The NFL and the domestic violence scandal is all over the news. People are filling twitter with hashtags such as #whyistayed or #whyileft.
I know people - people right now, today - who are victims of domestic violence.
It is haunting because people are looking at Janae Rice and wondering why she doesn’t just leave. I’ve heard this on talk radio, media, in blogs, and on websites. At some point, someone says, “It’s not all Ray Rice’s fault. Why doesn’t she just leave him?”
If you are reading this, and you were (or are) a victim of domestic violence, you might understand.
Even the term “domestic violence” is far more than one person beating on another. Domestic violence encompasses psychological, economic, emotional, or sexual abuse. (You can read more about this here: http://www.justice.gov/ovw/domestic-violence )
I am the victim of domestic violence.
When I was 18, I lived with my boyfriend. We were in economic turmoil. It was the only time in my life that I got food stamps. We had no job. Our relationship was strained and we were too young. (He was 21). One day, while we were driving somewhere with my sister, we got into an argument. I was in the passenger’s seat of the car, he in the driver’s seat. During the fight, I smacked him (hard) in the arm. He reached over and backhanded me; my lip began to bleed.
My sister saw all of this and when we left her out of the car, she was crying, shouting, “You hit my sister! I saw you hit my sister, you fucker!”
I had a fat lip. I hid from my parents for days.
Why I stayed: I loved him. He said he wouldn’t do it again (to be fair, he didn’t).
Why I left: After we were evicted from our apartment for non-payment and the car he bought for us was repossessed…I knew (even at 18) that it was a dead end.
When I was 19, I met the guy I really thought I would marry. For several months, things were terrific, but I was still in love with my ex-boyfriend too. After being with him for about six months, I discovered that he had tapped my house phone, capturing conversations I was having between me and my ex.
We reconciled somehow after that.
After we were together a year and a half, we moved in together. Not long before that, he began verbally abusing me. Called me stupid. Called me fat - “big butt” was one of his favorites. I thought it was just his sardonic sense of humor, but it hurt. When we finally got a cat together, he abused the cat. He let the cat roam on our front patio at our apartment, apparently believing that you could train a cat in the same way as a dog. But when the cat ran into a tree, he removed the cat by dragging him by the tail and threw him into the bathtub. I was afraid he would die. I can still remember the shocked look of my neighbor as he saw my boyfriend acting this way. Later, when I lived with him, an argument escalated to the point where he smashed my beloved tower-speaker stereo with a hammer.
I filed a restraining order against him but I later willingly dropped it.
Why I stayed: I thought I could change him, I thought things would go back to the way they were.
Why I left: He broke up with me, which was the greatest gift I was ever given short of my divorce.
Jon abused me too.
Not physically. He has never really touched me. He abused me financially, economically.
It’s hard to conceptualize that what he did to me was abuse. But through therapy and a lot of self-reflection, I know that it was. His unilateral actions with our finances - actions that at times put us in great danger - were abusive. The lies that he told so many times to cover those actions (redirecting mail, changing passwords, hiding money) were abusive. He abused me and he abused my children by risking their future and putting us in terrible jeopardy.

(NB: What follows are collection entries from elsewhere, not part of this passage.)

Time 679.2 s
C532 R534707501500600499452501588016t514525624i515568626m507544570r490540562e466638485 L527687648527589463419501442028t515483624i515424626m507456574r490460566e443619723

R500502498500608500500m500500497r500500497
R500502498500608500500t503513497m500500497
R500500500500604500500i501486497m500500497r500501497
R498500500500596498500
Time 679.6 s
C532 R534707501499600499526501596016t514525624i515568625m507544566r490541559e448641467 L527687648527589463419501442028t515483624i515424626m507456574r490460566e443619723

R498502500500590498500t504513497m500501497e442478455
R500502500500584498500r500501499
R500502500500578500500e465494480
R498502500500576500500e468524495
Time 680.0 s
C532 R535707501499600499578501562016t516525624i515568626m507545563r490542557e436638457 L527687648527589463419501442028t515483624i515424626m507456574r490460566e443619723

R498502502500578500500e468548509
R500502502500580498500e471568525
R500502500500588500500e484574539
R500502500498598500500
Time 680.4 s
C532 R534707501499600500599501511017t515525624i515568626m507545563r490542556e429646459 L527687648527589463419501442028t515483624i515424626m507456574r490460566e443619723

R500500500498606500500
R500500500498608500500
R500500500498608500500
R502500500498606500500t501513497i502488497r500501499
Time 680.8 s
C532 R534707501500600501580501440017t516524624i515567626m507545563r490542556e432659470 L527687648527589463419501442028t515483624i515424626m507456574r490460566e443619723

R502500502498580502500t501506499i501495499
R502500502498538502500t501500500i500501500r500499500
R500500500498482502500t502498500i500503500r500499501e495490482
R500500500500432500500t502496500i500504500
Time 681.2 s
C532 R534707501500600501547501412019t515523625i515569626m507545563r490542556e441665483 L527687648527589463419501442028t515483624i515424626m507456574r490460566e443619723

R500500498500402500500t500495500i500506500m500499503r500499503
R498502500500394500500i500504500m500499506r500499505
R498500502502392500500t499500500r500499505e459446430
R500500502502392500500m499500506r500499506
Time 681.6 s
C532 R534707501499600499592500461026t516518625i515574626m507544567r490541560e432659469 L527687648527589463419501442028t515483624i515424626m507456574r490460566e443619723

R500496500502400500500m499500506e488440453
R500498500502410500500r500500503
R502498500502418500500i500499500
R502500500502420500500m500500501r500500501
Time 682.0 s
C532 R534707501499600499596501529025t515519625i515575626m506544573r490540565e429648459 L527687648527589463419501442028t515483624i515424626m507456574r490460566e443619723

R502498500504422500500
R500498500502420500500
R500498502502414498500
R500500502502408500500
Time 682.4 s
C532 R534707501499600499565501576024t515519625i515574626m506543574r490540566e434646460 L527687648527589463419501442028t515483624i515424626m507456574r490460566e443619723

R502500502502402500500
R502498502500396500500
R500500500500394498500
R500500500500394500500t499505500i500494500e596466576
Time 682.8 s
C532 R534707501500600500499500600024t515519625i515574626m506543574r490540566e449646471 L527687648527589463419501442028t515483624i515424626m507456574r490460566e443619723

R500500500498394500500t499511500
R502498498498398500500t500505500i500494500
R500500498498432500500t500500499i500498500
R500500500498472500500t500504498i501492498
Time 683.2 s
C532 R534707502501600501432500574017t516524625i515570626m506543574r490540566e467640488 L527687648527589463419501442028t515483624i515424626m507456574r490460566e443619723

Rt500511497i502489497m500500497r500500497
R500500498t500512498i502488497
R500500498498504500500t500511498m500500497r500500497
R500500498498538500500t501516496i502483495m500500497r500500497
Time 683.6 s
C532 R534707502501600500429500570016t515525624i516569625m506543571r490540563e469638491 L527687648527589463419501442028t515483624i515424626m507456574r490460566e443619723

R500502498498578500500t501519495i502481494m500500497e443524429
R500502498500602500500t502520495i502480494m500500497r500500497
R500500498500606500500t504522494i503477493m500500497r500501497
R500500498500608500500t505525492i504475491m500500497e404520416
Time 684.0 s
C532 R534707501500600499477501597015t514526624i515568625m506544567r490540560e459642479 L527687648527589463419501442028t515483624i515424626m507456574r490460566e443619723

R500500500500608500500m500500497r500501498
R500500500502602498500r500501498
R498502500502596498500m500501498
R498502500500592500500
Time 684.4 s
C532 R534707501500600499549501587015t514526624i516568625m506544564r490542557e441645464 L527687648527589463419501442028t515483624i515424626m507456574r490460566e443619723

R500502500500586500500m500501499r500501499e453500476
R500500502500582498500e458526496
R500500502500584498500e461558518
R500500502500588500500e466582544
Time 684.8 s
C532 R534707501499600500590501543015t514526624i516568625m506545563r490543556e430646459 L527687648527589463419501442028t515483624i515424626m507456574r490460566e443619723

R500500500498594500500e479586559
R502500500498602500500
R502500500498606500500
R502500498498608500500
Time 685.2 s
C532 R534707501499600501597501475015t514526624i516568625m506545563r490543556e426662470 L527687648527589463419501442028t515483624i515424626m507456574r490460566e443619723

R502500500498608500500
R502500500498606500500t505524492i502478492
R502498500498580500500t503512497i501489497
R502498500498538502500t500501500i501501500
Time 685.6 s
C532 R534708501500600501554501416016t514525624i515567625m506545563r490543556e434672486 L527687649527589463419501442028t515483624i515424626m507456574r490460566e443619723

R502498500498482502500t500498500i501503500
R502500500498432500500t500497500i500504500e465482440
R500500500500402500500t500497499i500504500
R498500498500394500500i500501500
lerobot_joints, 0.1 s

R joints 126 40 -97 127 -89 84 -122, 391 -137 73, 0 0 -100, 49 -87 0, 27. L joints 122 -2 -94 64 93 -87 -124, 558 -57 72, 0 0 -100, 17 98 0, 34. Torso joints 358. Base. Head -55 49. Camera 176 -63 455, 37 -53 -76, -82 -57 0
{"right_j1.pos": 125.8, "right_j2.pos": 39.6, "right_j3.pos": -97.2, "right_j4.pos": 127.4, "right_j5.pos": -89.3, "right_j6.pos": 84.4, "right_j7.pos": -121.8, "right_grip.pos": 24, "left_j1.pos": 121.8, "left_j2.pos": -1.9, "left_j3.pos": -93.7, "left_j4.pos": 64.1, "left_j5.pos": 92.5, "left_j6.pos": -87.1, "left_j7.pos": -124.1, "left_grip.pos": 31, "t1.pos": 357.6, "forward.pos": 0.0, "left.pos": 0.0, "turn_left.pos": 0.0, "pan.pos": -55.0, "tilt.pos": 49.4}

I’m not sure if a single incident of this would rise to the level of abuse, but his repeated actions - in 2013, it was twice in one year - rose to the level of abuse.
Why I stayed: Because he finally got REAL help. Because he finally recognized that he was abusing everyone, including himself. He spent time in therapy; I wasn’t thrilled with a lot of it and thought it was a waste but some of it actually stuck and mattered. Because he agreed to change - REALLY change - and he has mostly stuck to that commitment of total transparency, complete accountability, and zero tolerance.
Why I left: I didn’t leave. For a long time I wanted to. For a long time, I felt I couldn’t. There is truth in that last statement; leaving would have been close to impossible. Financially, I was dependent. My children love their father and he is, by and large, a very good father to them. The damage of breaking up the family was frightening, and on a day to day basis, their lives were good and decent.
But more than that, it was about me. It was a process of reflection, knowing that I had not been perfect either. I had retaliated, and while I have (and always will) apologize for what I did, there is a part of me that fully owns that and says: TOO FUCKING BAD. I have never repeated my mistake and I doubt I ever will.
Even me being less than perfect didn’t mean that I “deserved” anything that happened to me. I have taken a very “Reaganeque” approach - trust but verify. I have access to verifying everything now.
Why I stayed: Because this is a man that sits next to me in church, who held my dying twins, and who truly is flawed but who really does love me.
I’m also in year one of a three year graduate program. A graduate degree, even in social work, doesn’t pay too badly. So, there’s that.
Don’t suffer in silence. It’s not easy to leave, and it’s not easy to stay. If you can’t leave, get a good counselor. Talk to your family. Get support. Get help. You are worth it.